REITS

REITS

A REIT is a company that owns and operates income-producing real estate or other related assets. Examples include shopping malls, apartment complexes, data centers, healthcare facilities, hotels, infrastructure (fiber cables, cell towers, and energy pipelines), office buildings, retail centers, timberland resorts, self-storage facilities, warehouses, and mortgages and loans. There are currently over 225 publicly-traded REITs in the U.S. Unlike other real estate companies, a REIT company does not develop properties to resell them. Instead, the REIT buys and develops properties mainly to operate them as part of its own investment portfolio.

REITS were established in 1960 by Congress as an amendment to the Cigar Excise Tax Extension. This provision allows investors to buy shares in commercial real estate portfolios.
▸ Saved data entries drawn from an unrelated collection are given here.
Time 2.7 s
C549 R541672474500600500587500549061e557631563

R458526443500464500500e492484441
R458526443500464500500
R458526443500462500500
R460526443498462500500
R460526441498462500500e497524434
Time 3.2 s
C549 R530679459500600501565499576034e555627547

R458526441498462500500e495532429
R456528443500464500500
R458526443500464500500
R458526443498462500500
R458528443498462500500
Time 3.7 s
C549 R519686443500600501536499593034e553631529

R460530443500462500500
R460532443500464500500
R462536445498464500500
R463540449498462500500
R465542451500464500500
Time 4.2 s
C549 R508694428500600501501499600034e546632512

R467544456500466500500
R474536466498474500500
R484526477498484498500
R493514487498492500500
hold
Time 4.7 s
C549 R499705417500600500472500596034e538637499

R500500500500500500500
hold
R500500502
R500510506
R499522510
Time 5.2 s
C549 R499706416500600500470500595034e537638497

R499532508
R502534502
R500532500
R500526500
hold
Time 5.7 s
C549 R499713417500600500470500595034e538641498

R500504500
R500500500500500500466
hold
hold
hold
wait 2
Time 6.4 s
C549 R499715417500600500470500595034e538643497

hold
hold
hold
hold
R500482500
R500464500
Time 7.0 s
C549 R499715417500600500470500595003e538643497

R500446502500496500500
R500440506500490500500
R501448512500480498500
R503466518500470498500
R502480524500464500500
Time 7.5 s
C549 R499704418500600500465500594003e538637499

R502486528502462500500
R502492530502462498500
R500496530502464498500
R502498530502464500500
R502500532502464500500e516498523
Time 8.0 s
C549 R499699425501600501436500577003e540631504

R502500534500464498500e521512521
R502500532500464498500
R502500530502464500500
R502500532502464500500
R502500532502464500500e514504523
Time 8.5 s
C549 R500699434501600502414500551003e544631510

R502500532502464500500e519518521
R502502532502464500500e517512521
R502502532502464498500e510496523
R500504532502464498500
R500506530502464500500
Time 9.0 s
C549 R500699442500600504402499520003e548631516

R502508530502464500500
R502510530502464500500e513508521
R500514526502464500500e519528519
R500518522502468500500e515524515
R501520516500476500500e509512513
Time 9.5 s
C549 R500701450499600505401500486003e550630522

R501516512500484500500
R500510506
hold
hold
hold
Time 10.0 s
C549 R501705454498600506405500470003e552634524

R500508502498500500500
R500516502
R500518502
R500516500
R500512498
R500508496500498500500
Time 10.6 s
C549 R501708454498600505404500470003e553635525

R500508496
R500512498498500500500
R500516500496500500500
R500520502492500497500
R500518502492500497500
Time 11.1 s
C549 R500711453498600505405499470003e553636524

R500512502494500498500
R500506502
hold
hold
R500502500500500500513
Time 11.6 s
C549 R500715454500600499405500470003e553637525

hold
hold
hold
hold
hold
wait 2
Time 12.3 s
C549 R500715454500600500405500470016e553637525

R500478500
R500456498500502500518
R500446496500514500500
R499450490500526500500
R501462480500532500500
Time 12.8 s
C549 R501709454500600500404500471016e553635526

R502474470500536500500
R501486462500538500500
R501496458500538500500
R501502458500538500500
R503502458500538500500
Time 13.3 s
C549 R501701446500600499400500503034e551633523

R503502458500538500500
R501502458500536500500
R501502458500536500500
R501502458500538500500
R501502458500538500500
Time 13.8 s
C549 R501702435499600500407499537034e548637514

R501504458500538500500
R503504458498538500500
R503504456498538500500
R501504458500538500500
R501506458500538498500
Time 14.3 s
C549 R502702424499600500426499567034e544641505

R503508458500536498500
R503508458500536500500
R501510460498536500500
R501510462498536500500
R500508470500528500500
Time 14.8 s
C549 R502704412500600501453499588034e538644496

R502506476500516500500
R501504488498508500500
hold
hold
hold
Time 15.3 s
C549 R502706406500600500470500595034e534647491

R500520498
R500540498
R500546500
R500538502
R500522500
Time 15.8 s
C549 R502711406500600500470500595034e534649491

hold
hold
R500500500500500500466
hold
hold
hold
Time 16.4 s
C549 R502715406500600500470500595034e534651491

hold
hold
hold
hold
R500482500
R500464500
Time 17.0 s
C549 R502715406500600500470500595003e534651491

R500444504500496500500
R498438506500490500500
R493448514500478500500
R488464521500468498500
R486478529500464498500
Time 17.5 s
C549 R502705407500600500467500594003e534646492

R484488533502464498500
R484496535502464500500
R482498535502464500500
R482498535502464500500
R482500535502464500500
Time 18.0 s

To invest in publicly traded REITs one would purchase shares through a broker. For non-traded REITs one would purchase shared through a broker or financial advisor who participates in the non-traded REIT offerings. Shares of publicly traded REITs are listed on the national securities exchange, where individual investors can easily buy and sell them. Public non-traded REITs do not trade on the national securities exchange and as a result are less liquid than their publicly traded counterparts.

There are three types of REITS; Equity, Mortgage and Hybrid. The first form is an Equity REIT. An Equity REIT owns and operates income-producing real state. Rent is the primary revenue source for Equity REITs. The second type of REIT is a Mortgage REIT. Mortgage REITs provide money to real estate owners and operators either through mortgages and loans or by way of acquisition of mortgage-backed securities. Revenue is made the spread between the interest they earn on mortgage loans and the cost of funding the loans. The last kind of REIT is a Hybrid REIT that owns properties and holds mortgages, combining the investment strategies of an equity and mortgage REIT.

The REIT market is widespread providing the everyday investor a means of participating in the real estate market without having to buy and manage property.